Жили в надежде, что всё-таки минует, всё-таки армия сдюжит именно здесь, уже завтра. В медицинском техникуме, где училась Любовь Коноваленко, продолжалась учёба. Выпускной состоялся ночью, при закрытых окнах — в темноте город скрывался от вражеских самолётов.
Назначение молодая медсестра получила в 15 километрах от дома, под Курском, в местечко Свобода — там были санаторий и районная больница. В конце октября ей дали первый за месяц выходной — на 1—2 ноября. Идти нужно было уже не 15 километров, а все 25 — привычную дорогу постоянно бомбили. Долго ли коротко, но до дома добраться удалось. А первого ноября, в субботу, начались оборонительные бои за город. К вечеру воскресенья всё было кончено, ночью Курск был оставлен врагу.

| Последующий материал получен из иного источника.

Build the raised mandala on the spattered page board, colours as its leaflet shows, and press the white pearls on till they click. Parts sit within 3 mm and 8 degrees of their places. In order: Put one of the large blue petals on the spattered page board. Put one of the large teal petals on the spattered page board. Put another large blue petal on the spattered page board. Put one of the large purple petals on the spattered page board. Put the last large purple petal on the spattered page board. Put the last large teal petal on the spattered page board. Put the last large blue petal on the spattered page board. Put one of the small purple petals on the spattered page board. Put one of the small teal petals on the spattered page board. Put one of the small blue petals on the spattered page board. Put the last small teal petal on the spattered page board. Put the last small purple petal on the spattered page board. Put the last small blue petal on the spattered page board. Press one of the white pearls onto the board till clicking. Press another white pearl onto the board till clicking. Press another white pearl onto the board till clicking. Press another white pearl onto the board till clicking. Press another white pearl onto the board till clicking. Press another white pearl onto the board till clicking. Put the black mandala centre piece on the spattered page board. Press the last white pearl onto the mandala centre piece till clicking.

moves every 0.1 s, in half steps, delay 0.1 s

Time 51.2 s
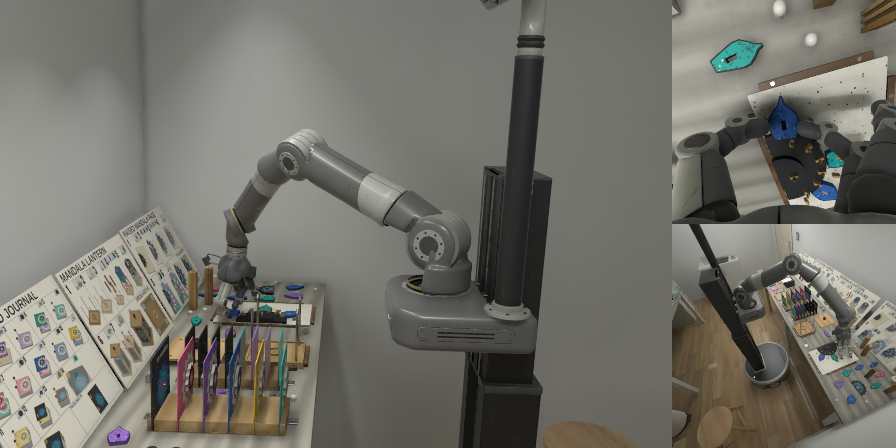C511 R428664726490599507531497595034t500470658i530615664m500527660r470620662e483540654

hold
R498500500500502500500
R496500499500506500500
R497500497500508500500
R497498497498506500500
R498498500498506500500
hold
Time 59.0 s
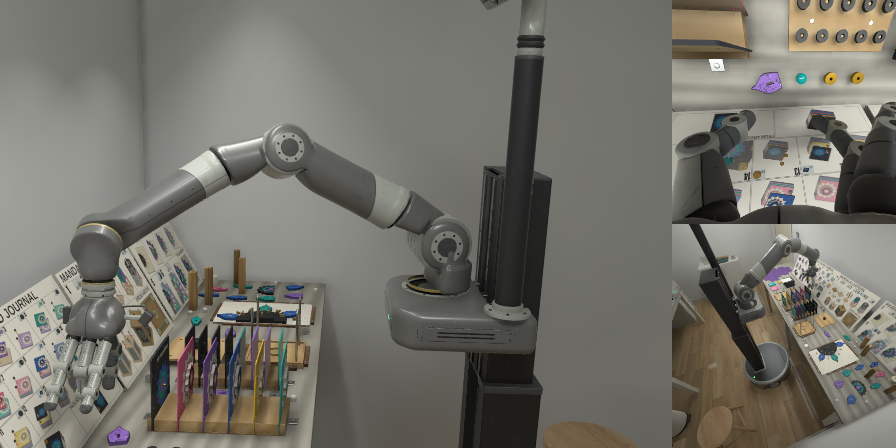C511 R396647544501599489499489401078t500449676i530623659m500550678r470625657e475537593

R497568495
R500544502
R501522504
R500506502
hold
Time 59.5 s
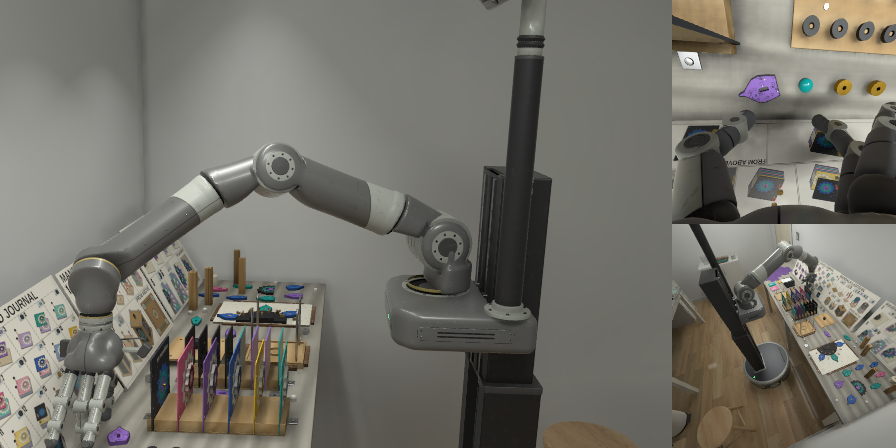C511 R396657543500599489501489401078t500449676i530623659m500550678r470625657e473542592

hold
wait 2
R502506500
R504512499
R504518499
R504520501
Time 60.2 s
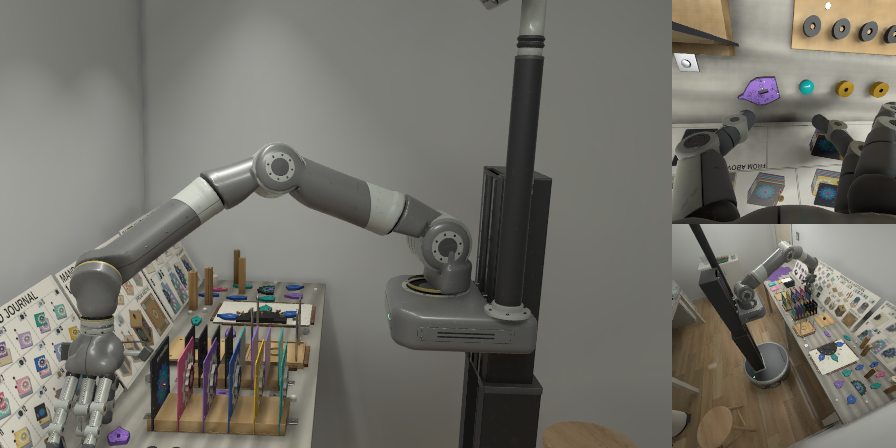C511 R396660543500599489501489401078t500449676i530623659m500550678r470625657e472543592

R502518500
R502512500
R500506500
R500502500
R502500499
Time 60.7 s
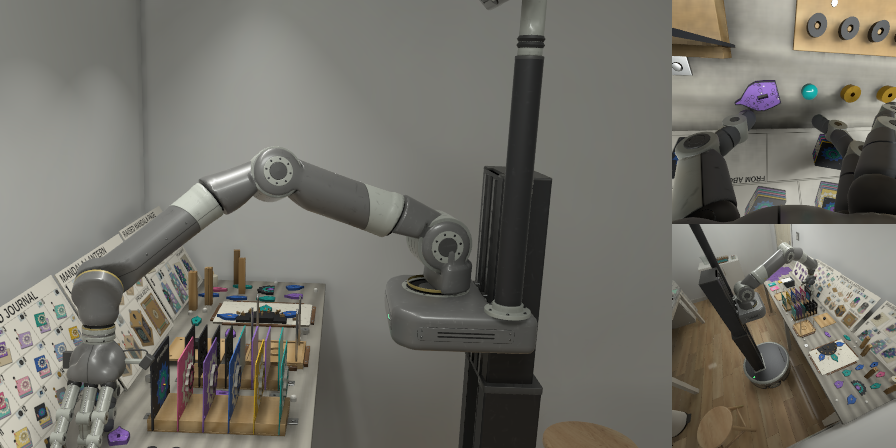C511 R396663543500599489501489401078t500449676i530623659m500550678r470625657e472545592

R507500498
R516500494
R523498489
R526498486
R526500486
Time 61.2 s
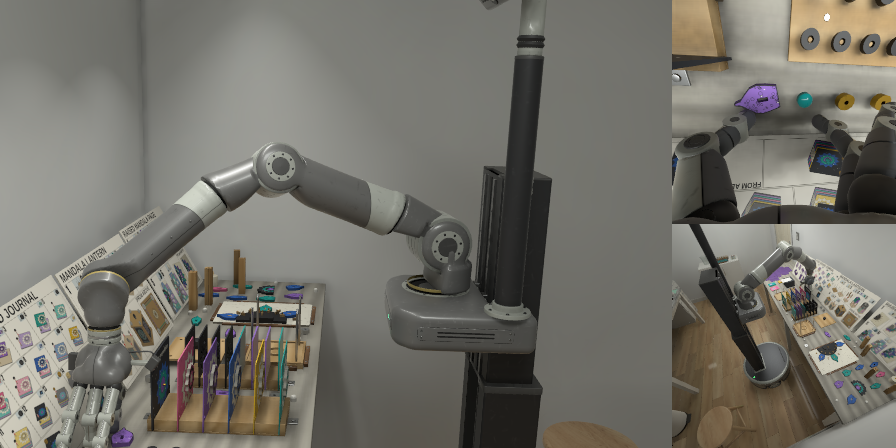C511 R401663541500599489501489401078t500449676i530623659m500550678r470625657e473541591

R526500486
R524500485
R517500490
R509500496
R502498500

Любовь Коноваленко на два года попала в оккупацию. Беспросветное, скудное время, когда мало было поводов для надежд. Трижды угоняли в Германию — удавалось выжить, вернуться домой. Ей трудно вспоминать о том периоде — очень тяжёлые были месяцы.

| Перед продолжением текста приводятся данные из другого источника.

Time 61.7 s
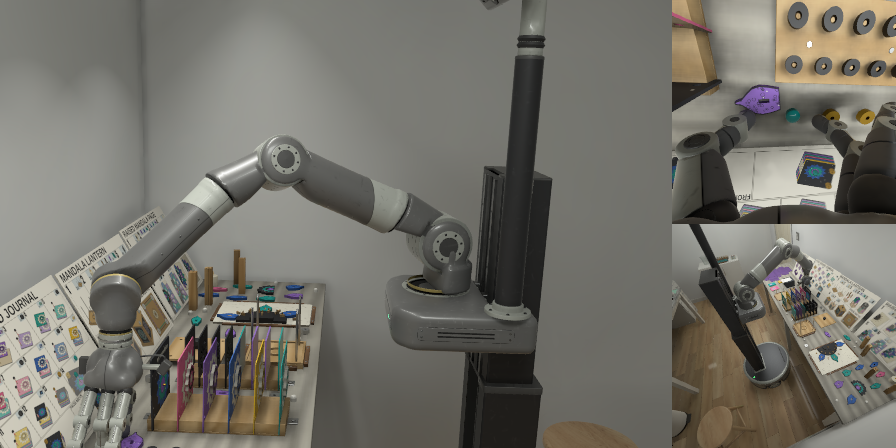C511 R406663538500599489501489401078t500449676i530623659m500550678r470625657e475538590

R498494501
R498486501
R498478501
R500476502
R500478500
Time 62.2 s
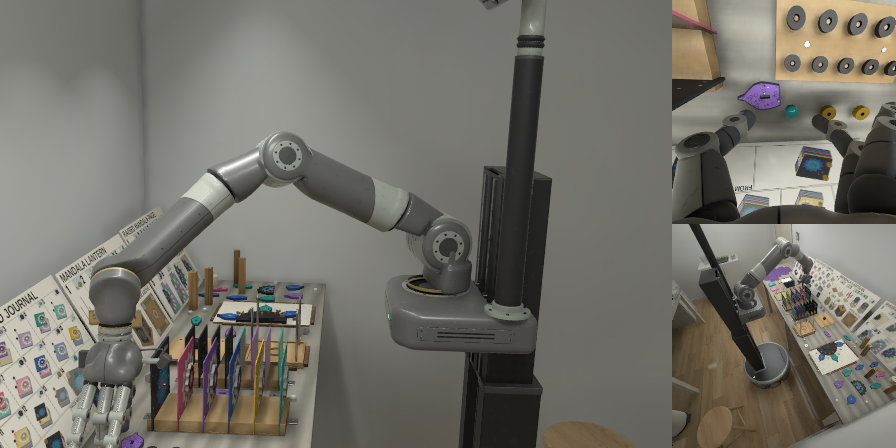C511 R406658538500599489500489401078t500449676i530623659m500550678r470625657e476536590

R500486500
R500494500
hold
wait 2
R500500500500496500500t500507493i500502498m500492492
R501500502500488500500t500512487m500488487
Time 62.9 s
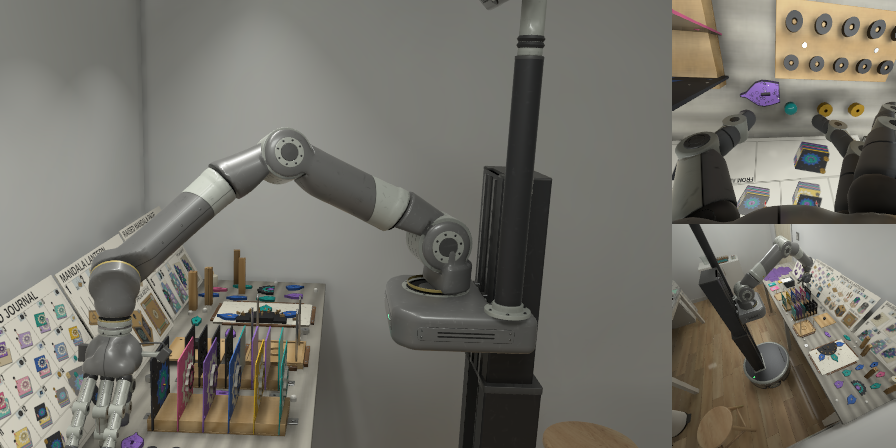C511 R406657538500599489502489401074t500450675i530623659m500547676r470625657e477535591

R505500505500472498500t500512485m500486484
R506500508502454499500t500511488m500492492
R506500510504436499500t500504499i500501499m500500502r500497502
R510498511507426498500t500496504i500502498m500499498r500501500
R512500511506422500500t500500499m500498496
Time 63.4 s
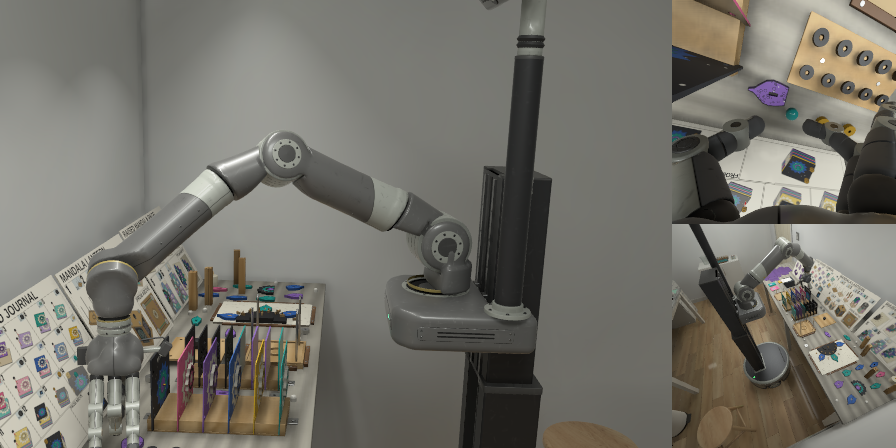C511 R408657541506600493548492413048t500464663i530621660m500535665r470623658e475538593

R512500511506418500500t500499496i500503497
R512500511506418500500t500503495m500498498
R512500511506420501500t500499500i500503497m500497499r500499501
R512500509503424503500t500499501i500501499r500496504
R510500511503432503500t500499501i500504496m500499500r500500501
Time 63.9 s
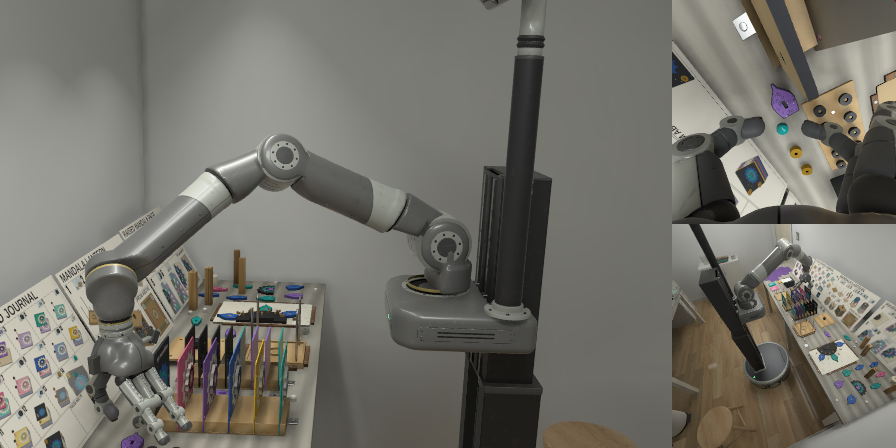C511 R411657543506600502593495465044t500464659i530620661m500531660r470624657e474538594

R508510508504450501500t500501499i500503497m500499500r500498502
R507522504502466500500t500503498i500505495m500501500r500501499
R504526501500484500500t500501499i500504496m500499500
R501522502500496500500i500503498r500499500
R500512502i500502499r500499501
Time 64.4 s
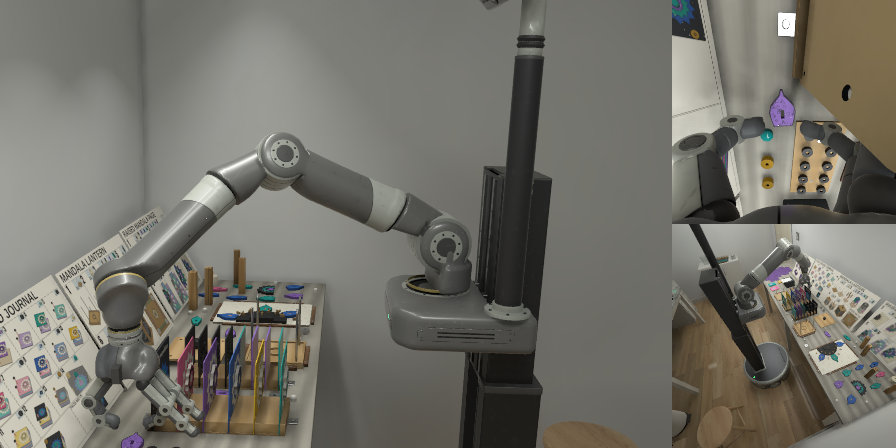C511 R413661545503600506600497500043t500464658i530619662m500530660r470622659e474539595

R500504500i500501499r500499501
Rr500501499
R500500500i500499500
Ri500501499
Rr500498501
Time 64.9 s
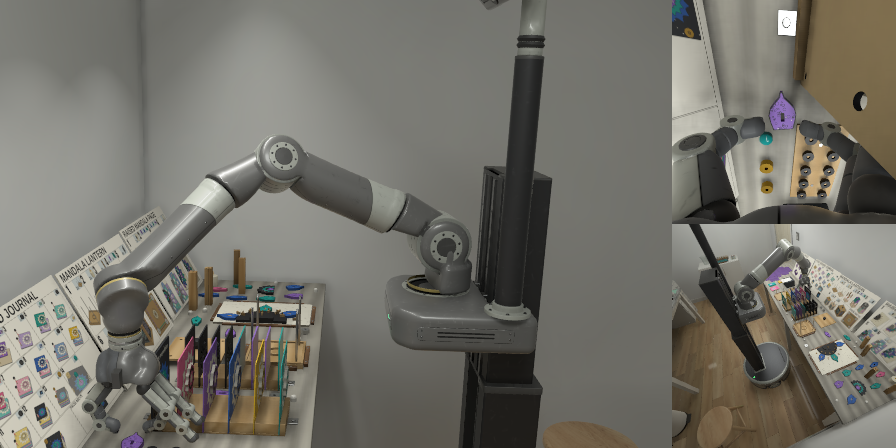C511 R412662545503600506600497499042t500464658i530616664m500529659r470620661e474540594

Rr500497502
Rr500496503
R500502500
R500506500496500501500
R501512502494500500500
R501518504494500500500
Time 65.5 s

Однако Красная Армия, отброшенная до самой Москвы, здесь встала насмерть. Жестокость гитлеровцев знали теперь все — ни одной деревни больше им не отдать! Сильный враг преподал на поле брани крепкие уроки, которые усвоили и могли не меньше спросить со своего «учителя». Столица выстояла. Немецкие войска потерпели первое стратегическое поражение. Медленно, но верно советские солдаты стали теснить врага. Всё свободнее дышала родная земля. Вот уже и Курск вновь появляется на штабных картах, где намечали новое сражение.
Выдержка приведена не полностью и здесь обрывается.